Comme Wallace et Gromit en leur temps, Shaun le mouton a fait ses débuts à la télévision et conquis sa célébrité depuis 2007 en charmant les enfants par épisodes de 7’ (diffusés en France sur TF1). Au total, 130 épisodes produits en 4 saisons racontent les aventures de Shaun et ses confrères moutons, ainsi que de leur chien berger Bitzer et de leur fermier, dans le village perdu de Mossy Bottom : so british… and so successful (diffusion dans 170 pays !). Même sur Facebook, Shaun est une vedette avec près de 5 millions de fans dont un quart au Moyen-Orient.

Passer d’une série au long métrage reste néanmoins un véritable défi. Il faut redéfinir les personnages et l’histoire pour séduire parents autant qu’enfants, et sur une durée autrement plus longue. Un travail mené sur 3 ans (écriture et développement de l’histoire en 2012-2013, tournage en 2014) par Richard « Golly » Starzak, créateur du personnage et réalisateur de la série, assisté sur ce film par le scénariste et vétéran d’Aardman Mark Burton.

Histoire et personnages
« Nous sommes partis de l’atmosphère familiale  dans la série entre les moutons, le chien et le Fermier pour explorer la relation entre le Fermier et Shaun, une relation père-fils.
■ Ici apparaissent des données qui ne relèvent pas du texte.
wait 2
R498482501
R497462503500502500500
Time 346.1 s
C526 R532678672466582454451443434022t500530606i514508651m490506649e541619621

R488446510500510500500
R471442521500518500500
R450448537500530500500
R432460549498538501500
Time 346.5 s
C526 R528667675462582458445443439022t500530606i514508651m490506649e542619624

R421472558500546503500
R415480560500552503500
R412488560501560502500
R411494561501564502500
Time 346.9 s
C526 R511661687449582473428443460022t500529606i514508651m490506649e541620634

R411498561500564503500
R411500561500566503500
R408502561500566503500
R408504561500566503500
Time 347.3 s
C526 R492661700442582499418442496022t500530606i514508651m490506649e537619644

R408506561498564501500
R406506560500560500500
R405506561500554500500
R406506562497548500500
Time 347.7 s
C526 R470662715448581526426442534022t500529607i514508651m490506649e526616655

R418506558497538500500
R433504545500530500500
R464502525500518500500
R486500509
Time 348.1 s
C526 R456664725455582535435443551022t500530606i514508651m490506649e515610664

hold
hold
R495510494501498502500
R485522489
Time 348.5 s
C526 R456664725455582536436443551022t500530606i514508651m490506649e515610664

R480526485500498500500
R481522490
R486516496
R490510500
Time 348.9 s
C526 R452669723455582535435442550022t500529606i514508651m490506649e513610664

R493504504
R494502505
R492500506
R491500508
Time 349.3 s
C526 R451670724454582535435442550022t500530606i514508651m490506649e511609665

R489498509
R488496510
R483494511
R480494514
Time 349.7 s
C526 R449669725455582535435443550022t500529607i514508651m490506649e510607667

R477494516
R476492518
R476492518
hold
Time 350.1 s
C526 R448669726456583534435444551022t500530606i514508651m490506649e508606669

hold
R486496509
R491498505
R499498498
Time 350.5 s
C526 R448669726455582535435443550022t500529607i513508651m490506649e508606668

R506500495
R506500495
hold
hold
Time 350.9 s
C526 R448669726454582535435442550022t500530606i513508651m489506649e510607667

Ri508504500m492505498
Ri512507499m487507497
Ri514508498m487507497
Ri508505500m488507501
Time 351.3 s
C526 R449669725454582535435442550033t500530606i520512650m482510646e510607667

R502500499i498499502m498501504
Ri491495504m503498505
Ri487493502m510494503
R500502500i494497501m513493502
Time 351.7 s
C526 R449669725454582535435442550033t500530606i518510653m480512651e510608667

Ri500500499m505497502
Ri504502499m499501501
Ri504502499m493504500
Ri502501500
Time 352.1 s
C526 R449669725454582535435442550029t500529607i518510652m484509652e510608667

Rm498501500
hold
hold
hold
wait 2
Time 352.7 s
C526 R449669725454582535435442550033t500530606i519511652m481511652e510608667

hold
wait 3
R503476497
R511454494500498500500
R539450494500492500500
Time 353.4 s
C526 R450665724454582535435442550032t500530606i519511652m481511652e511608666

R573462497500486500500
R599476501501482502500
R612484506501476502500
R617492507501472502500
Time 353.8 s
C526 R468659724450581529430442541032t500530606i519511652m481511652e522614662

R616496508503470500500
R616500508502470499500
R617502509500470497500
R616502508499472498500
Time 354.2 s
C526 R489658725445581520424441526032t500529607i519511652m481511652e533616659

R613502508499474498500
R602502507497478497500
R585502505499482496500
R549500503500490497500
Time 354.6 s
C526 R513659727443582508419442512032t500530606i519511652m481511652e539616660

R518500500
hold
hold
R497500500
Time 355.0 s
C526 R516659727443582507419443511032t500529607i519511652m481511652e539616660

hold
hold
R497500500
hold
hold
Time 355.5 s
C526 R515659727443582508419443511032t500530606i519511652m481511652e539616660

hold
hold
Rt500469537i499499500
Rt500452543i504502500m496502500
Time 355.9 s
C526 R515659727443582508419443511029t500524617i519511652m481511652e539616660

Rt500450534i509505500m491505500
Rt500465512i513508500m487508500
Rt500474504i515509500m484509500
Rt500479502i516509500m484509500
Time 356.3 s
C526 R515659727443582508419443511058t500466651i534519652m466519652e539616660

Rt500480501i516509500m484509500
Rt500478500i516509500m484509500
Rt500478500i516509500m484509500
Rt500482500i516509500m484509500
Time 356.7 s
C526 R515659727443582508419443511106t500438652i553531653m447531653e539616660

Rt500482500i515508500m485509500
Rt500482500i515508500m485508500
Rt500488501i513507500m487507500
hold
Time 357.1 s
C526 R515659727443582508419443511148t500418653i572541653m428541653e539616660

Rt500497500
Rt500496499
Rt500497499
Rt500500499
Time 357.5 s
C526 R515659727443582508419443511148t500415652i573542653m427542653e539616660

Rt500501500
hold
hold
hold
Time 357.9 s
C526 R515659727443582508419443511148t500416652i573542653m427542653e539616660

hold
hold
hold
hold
Il a fallu donner plus de consistance aux personnages, affirmer leurs personnalités. Les personnages secondaires aussi, en particulier les autres moutons, jusque-là interchangeables, se sont individualisés. L’intérêt d’un long métrage est qu’on est moins pressé par le temps que pour une série, on peut revenir et affiner histoire et animation. Notre job en phase de tournage a largement consisté à revoir chaque jour les plans tournés la veille et répartir le travail entre animateurs d’après le storyboard. »

Big Town, la grande ville
« L’autre grand défi a été d’élargir l’univers de Shaun le mouton. La série se déroule dans  la ferme de Mossy Bottom ou dans le village voisin. Là, nous avons rajouté la grande ville de Big Town pour élargir l’univers. Le nombre de plateaux de tournage, de lumières et de caméras à placer n’a plus rien à voir. Big Town est fait d’une série de petits plateaux, où on tourne en changeant les décors rapidement. »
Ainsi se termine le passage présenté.